New Delhi, 4 June (IANS). Quick Commerce (QC) Total Adresable Market (TAM) in India is expected to reach $ 57 billion by 2030 due to a boom in online orders in small cities and towns. This information was given in a latest report.
Morgan Stanley has updated its earlier forecast $ 42 billion in the midst of rapid adoption of Quick Commerce across the country. Global brokerage has increased its gross order value (GOV) forecast for the Quick Commerce segment in India by 9-11 percent for FY 2026-2028.
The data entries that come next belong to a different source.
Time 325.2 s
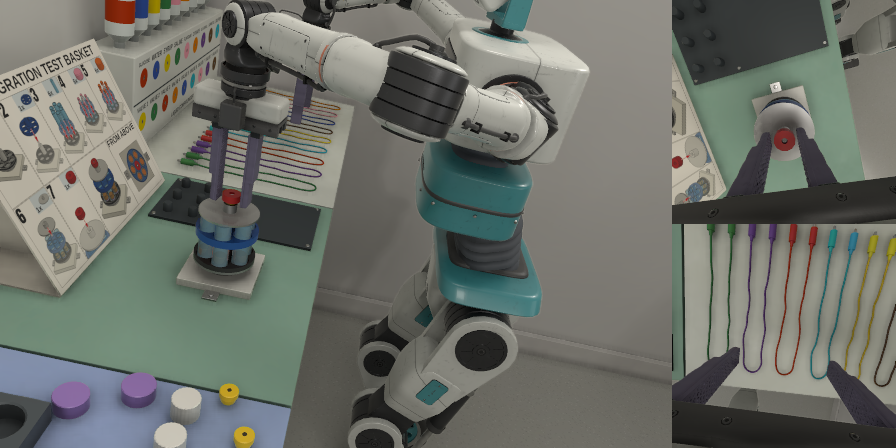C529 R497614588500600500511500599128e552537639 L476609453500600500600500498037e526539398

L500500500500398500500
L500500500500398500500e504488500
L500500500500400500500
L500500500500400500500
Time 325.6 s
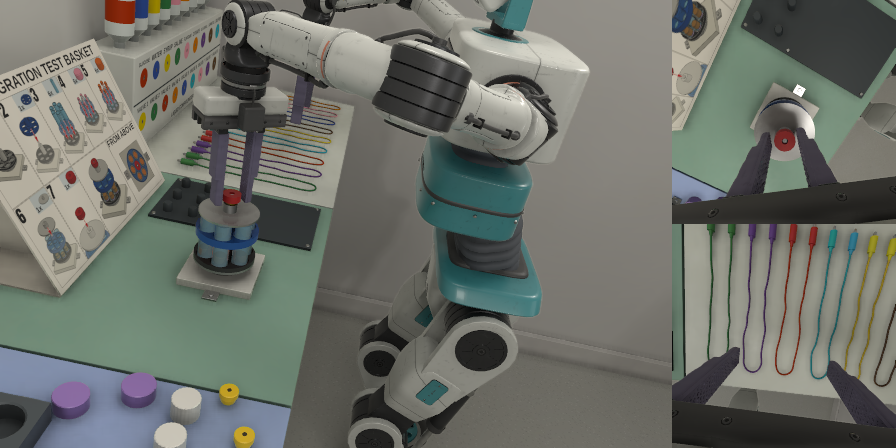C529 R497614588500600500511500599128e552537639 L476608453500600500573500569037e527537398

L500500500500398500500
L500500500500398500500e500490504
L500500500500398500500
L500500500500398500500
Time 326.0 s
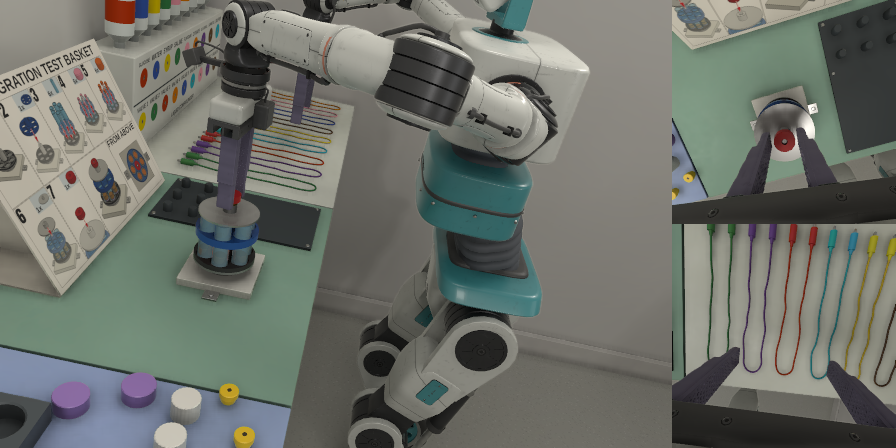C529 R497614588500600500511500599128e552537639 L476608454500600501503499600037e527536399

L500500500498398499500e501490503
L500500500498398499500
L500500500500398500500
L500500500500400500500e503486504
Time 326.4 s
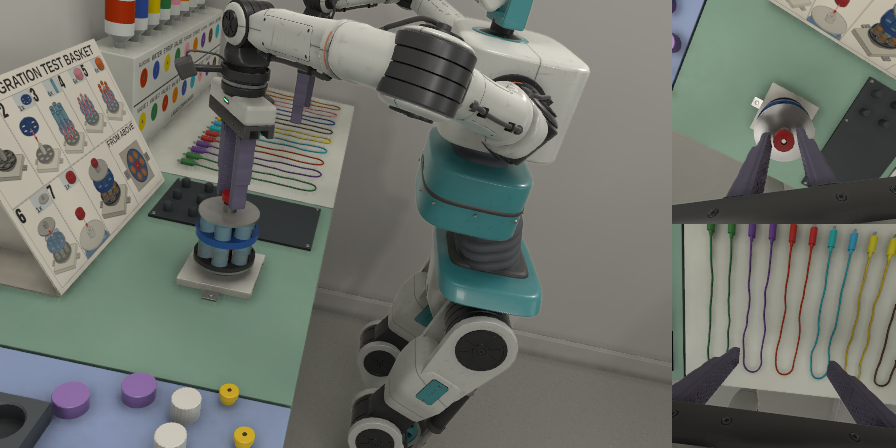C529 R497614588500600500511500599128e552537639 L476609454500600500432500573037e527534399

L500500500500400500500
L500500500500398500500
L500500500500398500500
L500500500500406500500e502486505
Brokerage also identified the leading catalist for this sector in the coming quarters, including a continuous increase in Quick Commerce GOV, continuous improvement in food delivery margin, and a stable competitive environment.
Quick commerce operators are continuously expanding including Blinkit, Instamart, Jepto and Flipkart minutes.
The report stated that the Quick Commerce business of the earlier (first zomato) is ready for development with a profit to make a profit in the medium period.
Brokerage said that the eternal is ready to dominate the growing profit pool, retaining the leadership position in both food delivery and quick commerce.
Recently, according to the venture Pulse of KPMG Private Enterprise, the global VC investment increased from $ 349.4 billion in 43,320 countries in 2023 to $ 368.3 billion out of 35,684 deals in 2024, as Quick-Commerce remained an attractive sector of investment in India this year.
E-commerce and Quick Commerce have increased 2-3 times faster than traded and modern trade channels, which has reduced the need for a large trade network to enter the market.
In April, Ban & Co. reported that digital payments are also gaining popularity, 45 percent of internet users are adopting digital payment for transactions.
According to the RBI, “Private final consumption in the economy is in a bright place, run by e-commerce and Q-commerce.”